However, this 12% margin has doesn't factor in the new Grohmann assembly machines, as well as whatever else is done to the assembly line to increase production rate. Even with those improvements, it's still tough for us to imagine Tesla getting back to 19% gross margin with the new Grohmann machines. The numbers are just not there. Even in the extreme case where Tesla reduced the pack cost by an additional 10% with the new Grohmann assembly machines, that would only increase its gross margin from 12% to 13.4% ... still way shy of getting back to 19%.

In comparison, Troy Teslike is predicting Tesla will reduce its gross margin from 15% to 5% with the short-range pack (ref). So again, way shy of acceptable.

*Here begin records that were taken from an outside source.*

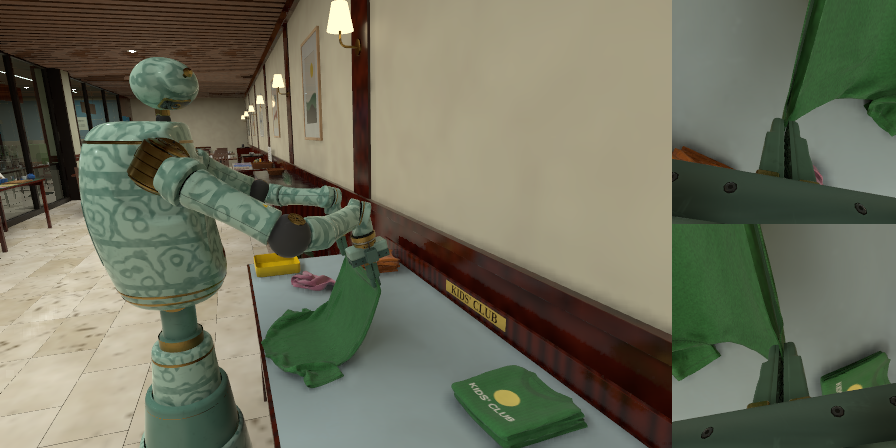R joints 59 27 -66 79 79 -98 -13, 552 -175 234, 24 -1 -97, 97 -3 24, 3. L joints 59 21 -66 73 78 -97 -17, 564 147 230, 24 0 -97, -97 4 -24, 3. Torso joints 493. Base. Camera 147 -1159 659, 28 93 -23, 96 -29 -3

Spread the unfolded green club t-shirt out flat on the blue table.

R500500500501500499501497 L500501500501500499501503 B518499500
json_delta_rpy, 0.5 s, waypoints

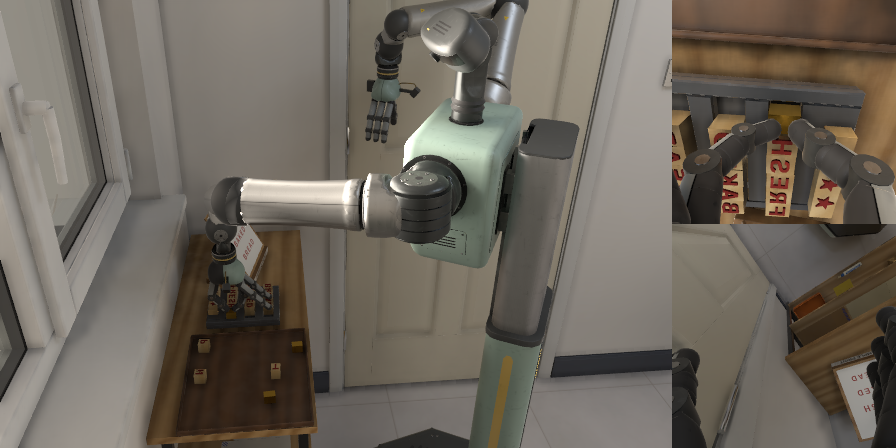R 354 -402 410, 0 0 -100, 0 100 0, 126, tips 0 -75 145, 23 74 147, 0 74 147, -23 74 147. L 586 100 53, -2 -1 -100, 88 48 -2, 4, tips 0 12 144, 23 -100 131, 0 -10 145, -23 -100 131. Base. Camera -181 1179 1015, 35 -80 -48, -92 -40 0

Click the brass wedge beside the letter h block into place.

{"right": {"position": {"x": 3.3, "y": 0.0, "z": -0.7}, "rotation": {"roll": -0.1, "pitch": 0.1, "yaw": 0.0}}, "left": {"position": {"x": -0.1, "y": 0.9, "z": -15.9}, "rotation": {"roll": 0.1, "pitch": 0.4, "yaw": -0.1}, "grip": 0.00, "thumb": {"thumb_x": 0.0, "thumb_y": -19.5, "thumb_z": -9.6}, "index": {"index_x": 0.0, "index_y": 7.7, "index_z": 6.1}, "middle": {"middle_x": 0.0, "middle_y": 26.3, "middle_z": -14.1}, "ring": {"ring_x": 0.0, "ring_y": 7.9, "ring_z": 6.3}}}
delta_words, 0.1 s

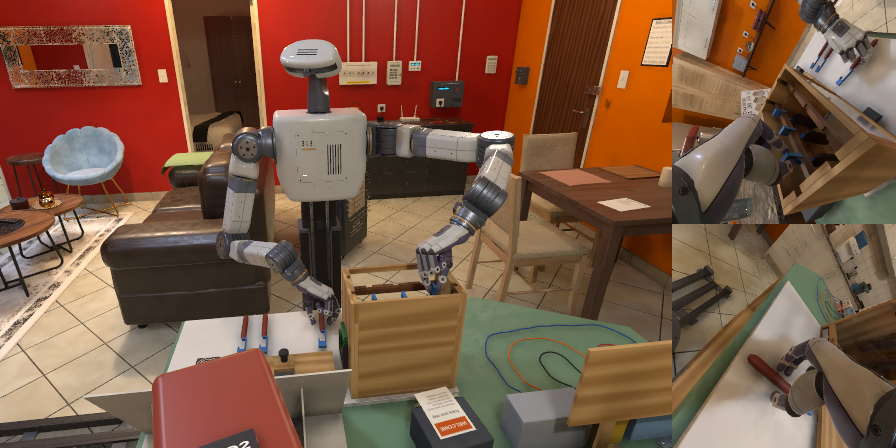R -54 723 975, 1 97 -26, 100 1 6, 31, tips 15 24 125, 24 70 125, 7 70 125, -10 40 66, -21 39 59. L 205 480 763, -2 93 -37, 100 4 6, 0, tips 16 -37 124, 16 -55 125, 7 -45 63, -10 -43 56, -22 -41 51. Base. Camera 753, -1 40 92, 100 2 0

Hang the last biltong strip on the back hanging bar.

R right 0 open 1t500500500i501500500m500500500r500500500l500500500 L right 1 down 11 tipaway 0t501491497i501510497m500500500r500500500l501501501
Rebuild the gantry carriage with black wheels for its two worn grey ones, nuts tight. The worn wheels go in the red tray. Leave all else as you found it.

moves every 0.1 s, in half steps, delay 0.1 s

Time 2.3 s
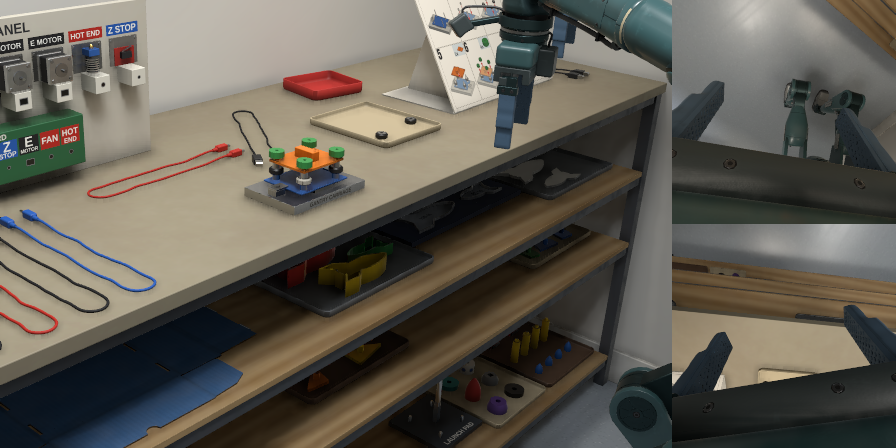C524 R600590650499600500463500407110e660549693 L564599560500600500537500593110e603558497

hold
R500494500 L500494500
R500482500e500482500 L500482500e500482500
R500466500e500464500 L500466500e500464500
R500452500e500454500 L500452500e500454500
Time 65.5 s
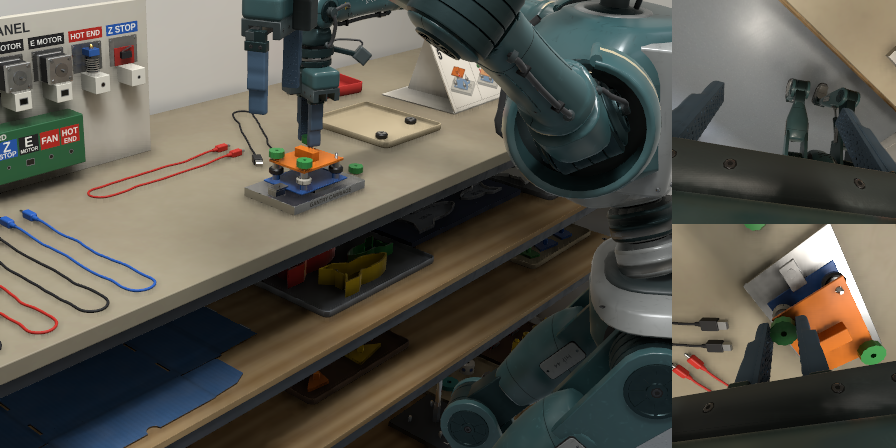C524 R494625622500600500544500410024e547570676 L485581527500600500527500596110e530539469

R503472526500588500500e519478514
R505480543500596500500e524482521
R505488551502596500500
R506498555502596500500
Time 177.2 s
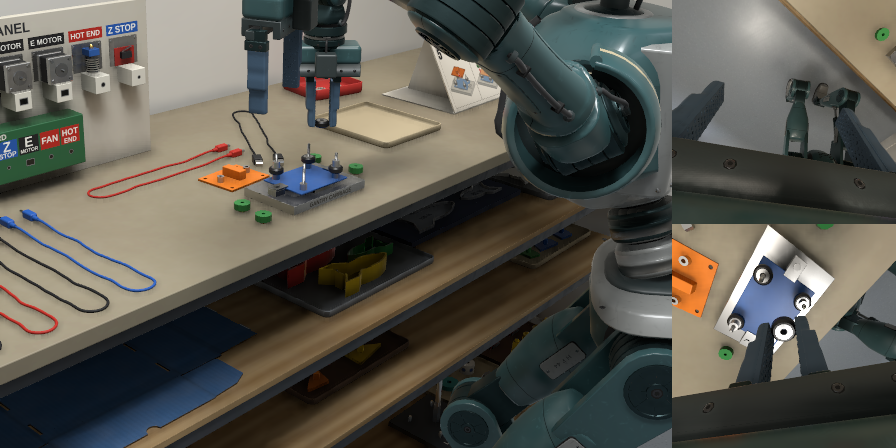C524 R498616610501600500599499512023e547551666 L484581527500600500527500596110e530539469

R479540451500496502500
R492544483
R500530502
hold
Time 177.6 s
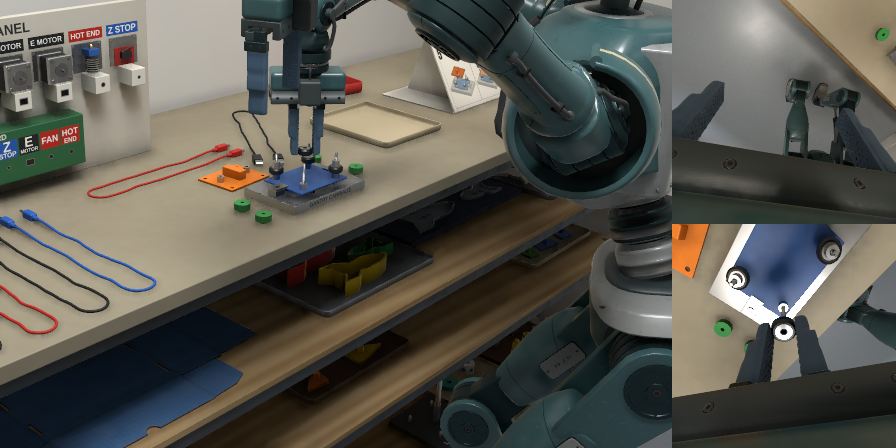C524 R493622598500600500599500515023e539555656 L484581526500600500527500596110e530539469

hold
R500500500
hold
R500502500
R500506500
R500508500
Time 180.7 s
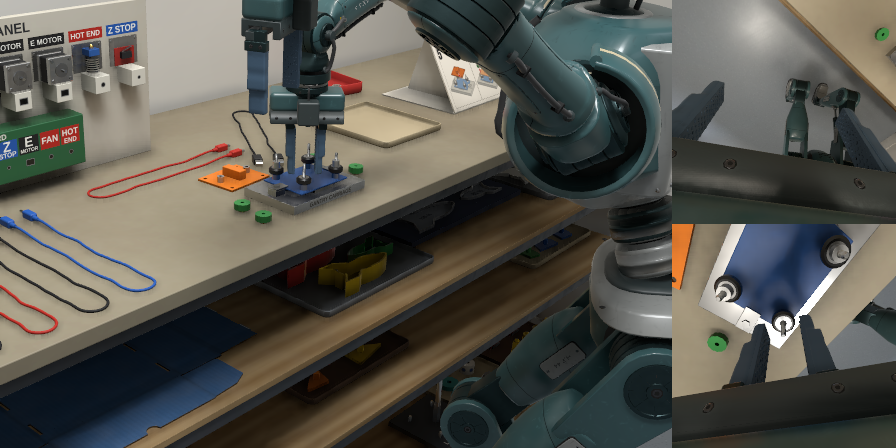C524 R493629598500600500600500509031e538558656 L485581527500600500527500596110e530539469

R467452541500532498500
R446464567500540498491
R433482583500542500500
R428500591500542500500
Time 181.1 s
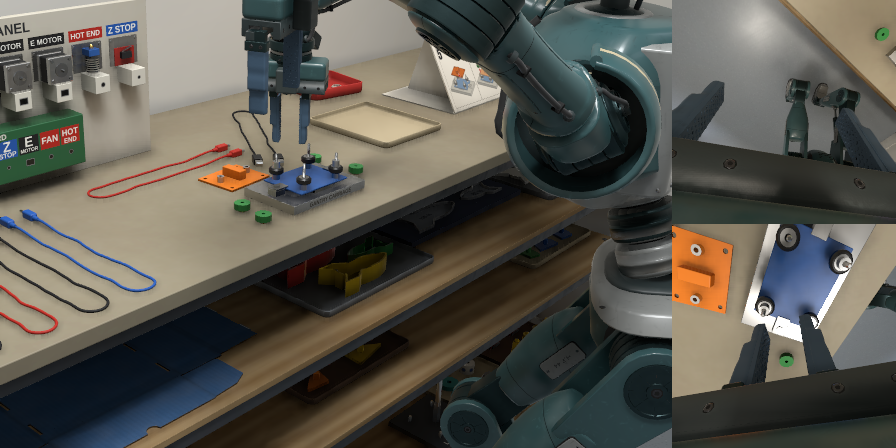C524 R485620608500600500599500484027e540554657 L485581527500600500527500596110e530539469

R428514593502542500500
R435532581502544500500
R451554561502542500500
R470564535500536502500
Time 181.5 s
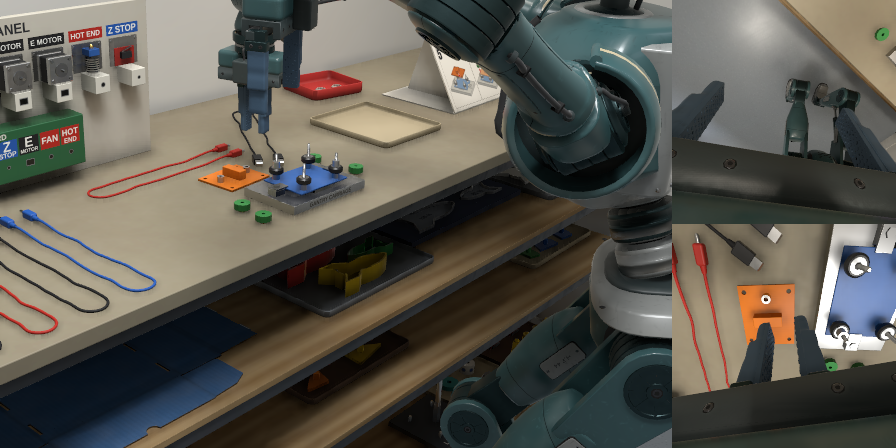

Therefore, we think that Tesla will have to increase the price of the short-range version around $2,500.

Commenters:

Let us know what you think Tesla has up its sleeve with this new “lighter, better and cheaper” battery pack. Maybe they will change to a new cooling scheme (flat plate?). Maybe they have a gen-two 2170 cell design waiting in the wings?

Also, we are proposing that the MR pack is the main configuration and the SR pack is a depopulated (or software de-rated) MR pack. Perhaps you think the SR pack should be smaller modules, not a depopulated MR pack?

For those that are wondering why we haven’t factored in a lower cost electric motor and wiring as we discussed in an earlier article, we have it from a reliable source that the same motor is used in all variants of the Model 3.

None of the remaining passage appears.